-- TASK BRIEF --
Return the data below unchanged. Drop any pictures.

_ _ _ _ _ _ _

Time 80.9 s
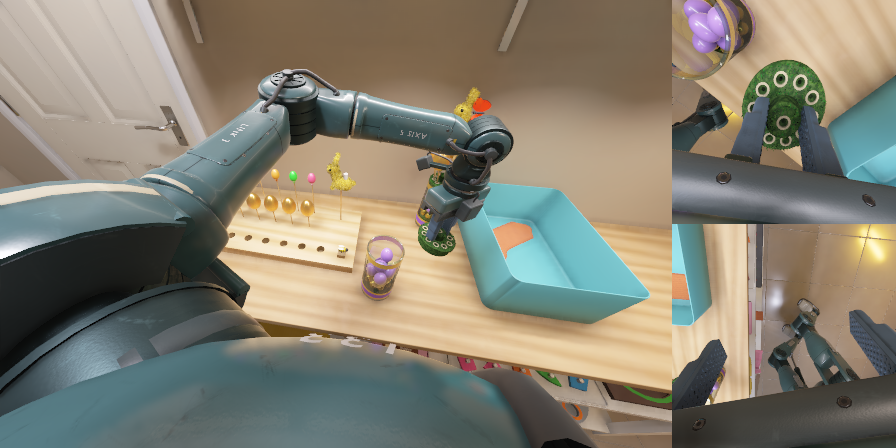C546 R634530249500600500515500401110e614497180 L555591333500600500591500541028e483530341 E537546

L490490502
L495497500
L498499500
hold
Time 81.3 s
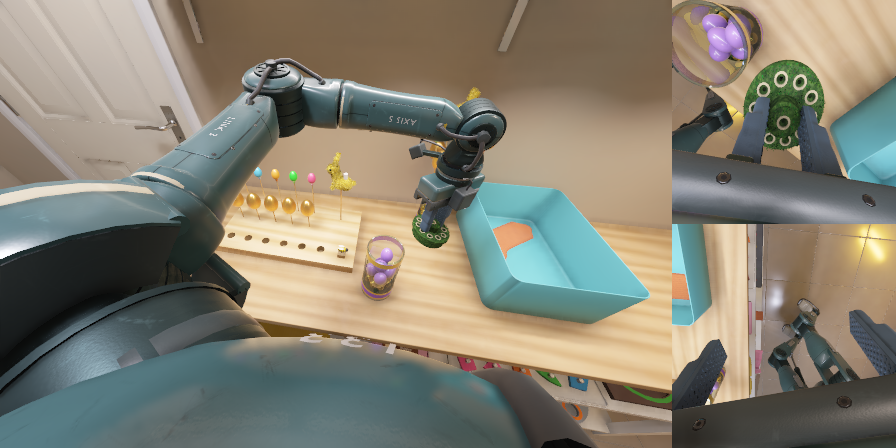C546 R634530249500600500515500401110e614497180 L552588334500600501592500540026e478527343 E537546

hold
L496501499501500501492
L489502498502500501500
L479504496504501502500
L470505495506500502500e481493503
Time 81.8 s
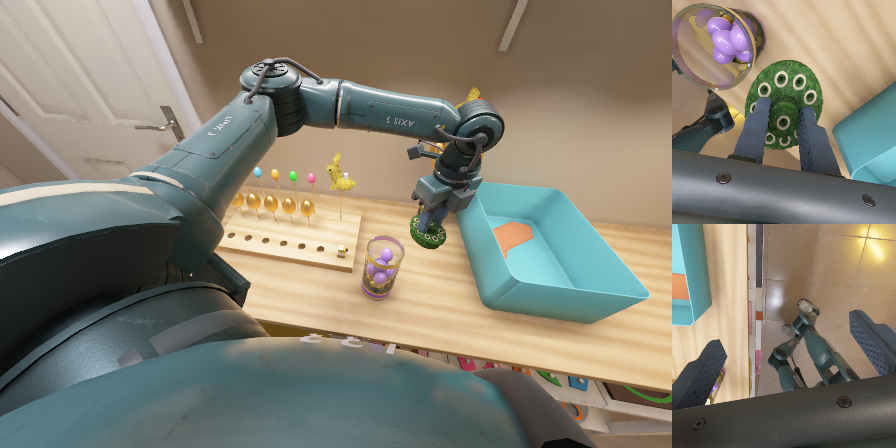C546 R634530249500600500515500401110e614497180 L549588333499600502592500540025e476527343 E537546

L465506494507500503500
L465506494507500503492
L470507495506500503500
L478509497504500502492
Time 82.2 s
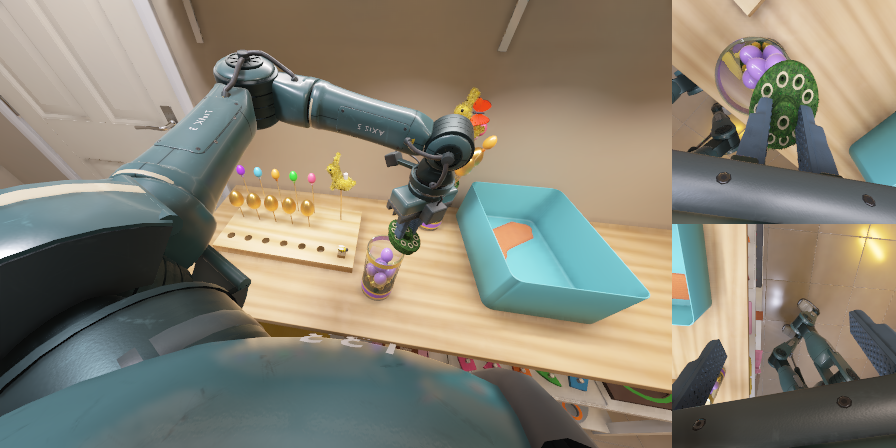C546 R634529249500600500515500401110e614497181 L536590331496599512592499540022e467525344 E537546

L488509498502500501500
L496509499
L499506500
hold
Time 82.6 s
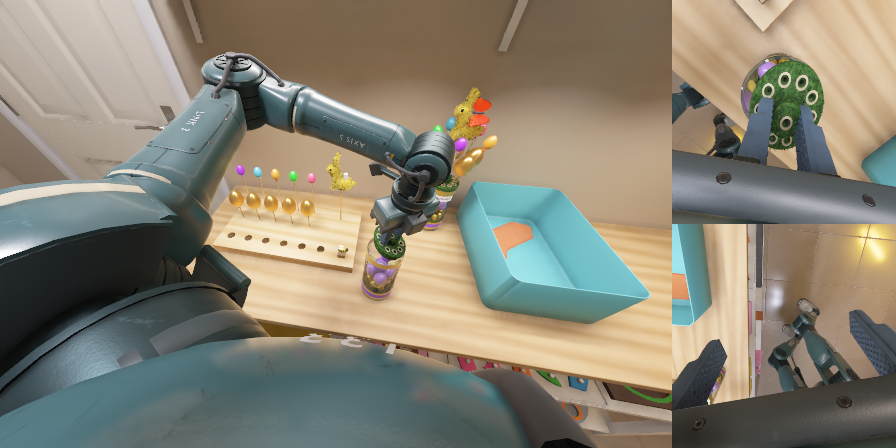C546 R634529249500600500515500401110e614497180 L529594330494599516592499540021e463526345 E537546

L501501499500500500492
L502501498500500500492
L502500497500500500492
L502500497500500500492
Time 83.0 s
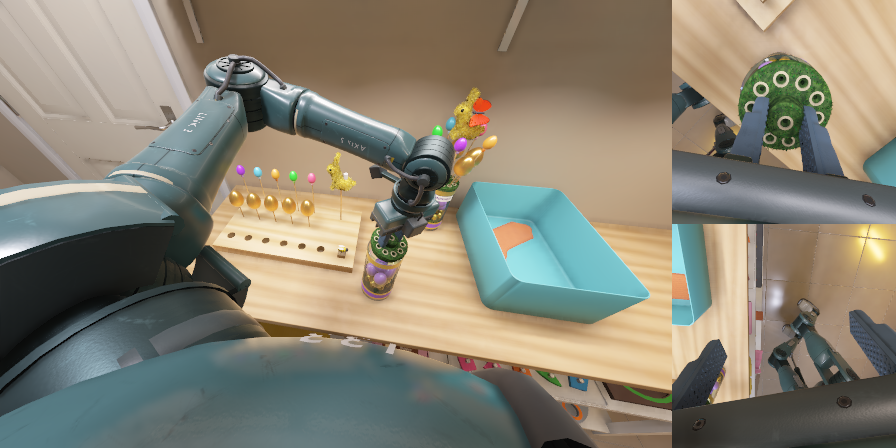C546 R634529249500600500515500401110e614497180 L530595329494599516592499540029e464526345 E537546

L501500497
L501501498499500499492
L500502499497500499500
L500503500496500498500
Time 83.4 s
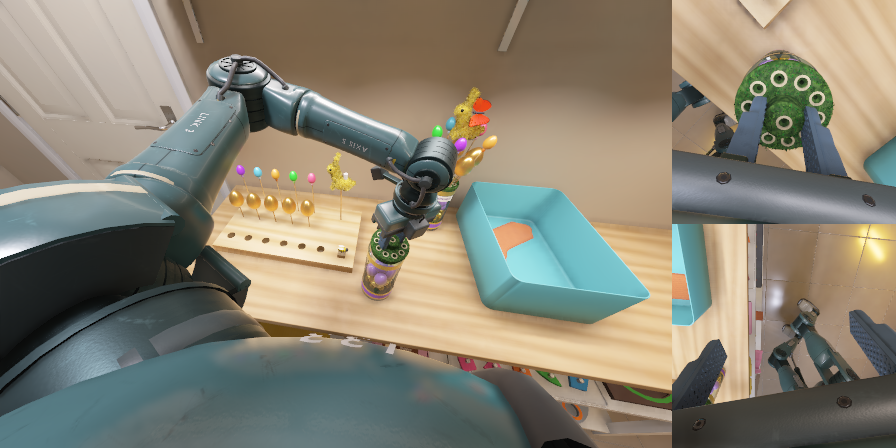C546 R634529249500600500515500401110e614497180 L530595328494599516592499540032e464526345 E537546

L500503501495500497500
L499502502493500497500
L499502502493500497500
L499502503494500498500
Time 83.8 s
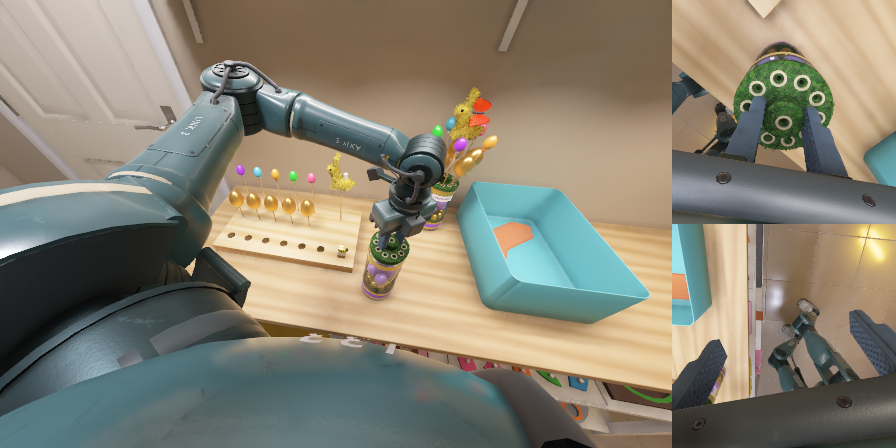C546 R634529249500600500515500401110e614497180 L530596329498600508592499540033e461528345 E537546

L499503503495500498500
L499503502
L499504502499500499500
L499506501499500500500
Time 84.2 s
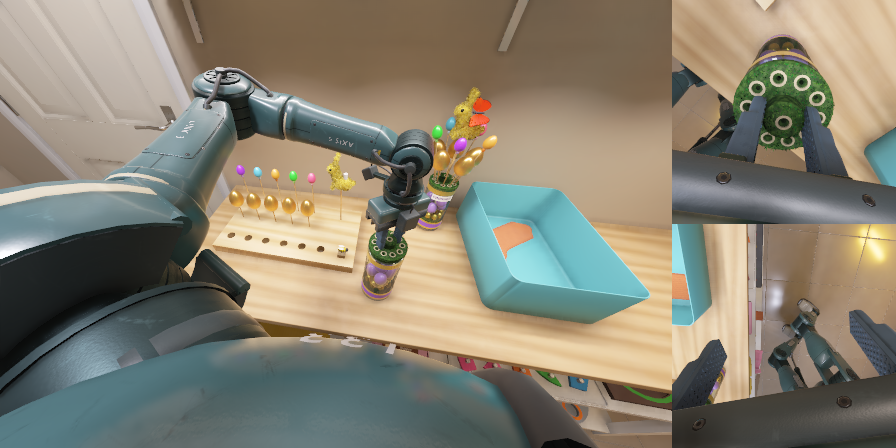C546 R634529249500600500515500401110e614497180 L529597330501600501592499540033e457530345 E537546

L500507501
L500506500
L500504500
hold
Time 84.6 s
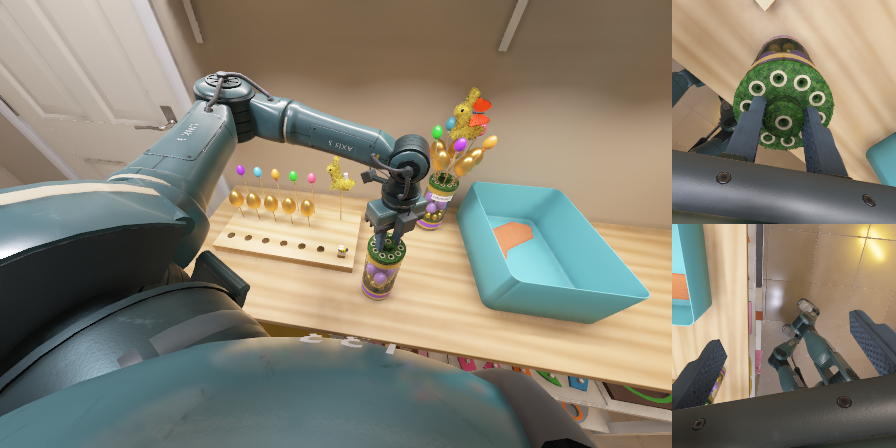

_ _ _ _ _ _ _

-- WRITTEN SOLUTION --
Time 80.9 s
C546 R634530249500600500515500401110e614497180 L555591333500600500591500541028e483530341 E537546

L490490502
L495497500
L498499500
hold
Time 81.3 s
C546 R634530249500600500515500401110e614497180 L552588334500600501592500540026e478527343 E537546

hold
L496501499501500501492
L489502498502500501500
L479504496504501502500
L470505495506500502500e481493503
Time 81.8 s
C546 R634530249500600500515500401110e614497180 L549588333499600502592500540025e476527343 E537546

L465506494507500503500
L465506494507500503492
L470507495506500503500
L478509497504500502492
Time 82.2 s
C546 R634529249500600500515500401110e614497181 L536590331496599512592499540022e467525344 E537546

L488509498502500501500
L496509499
L499506500
hold
Time 82.6 s
C546 R634529249500600500515500401110e614497180 L529594330494599516592499540021e463526345 E537546

L501501499500500500492
L502501498500500500492
L502500497500500500492
L502500497500500500492
Time 83.0 s
C546 R634529249500600500515500401110e614497180 L530595329494599516592499540029e464526345 E537546

L501500497
L501501498499500499492
L500502499497500499500
L500503500496500498500
Time 83.4 s
C546 R634529249500600500515500401110e614497180 L530595328494599516592499540032e464526345 E537546

L500503501495500497500
L499502502493500497500
L499502502493500497500
L499502503494500498500
Time 83.8 s
C546 R634529249500600500515500401110e614497180 L530596329498600508592499540033e461528345 E537546

L499503503495500498500
L499503502
L499504502499500499500
L499506501499500500500
Time 84.2 s
C546 R634529249500600500515500401110e614497180 L529597330501600501592499540033e457530345 E537546

L500507501
L500506500
L500504500
hold
Time 84.6 s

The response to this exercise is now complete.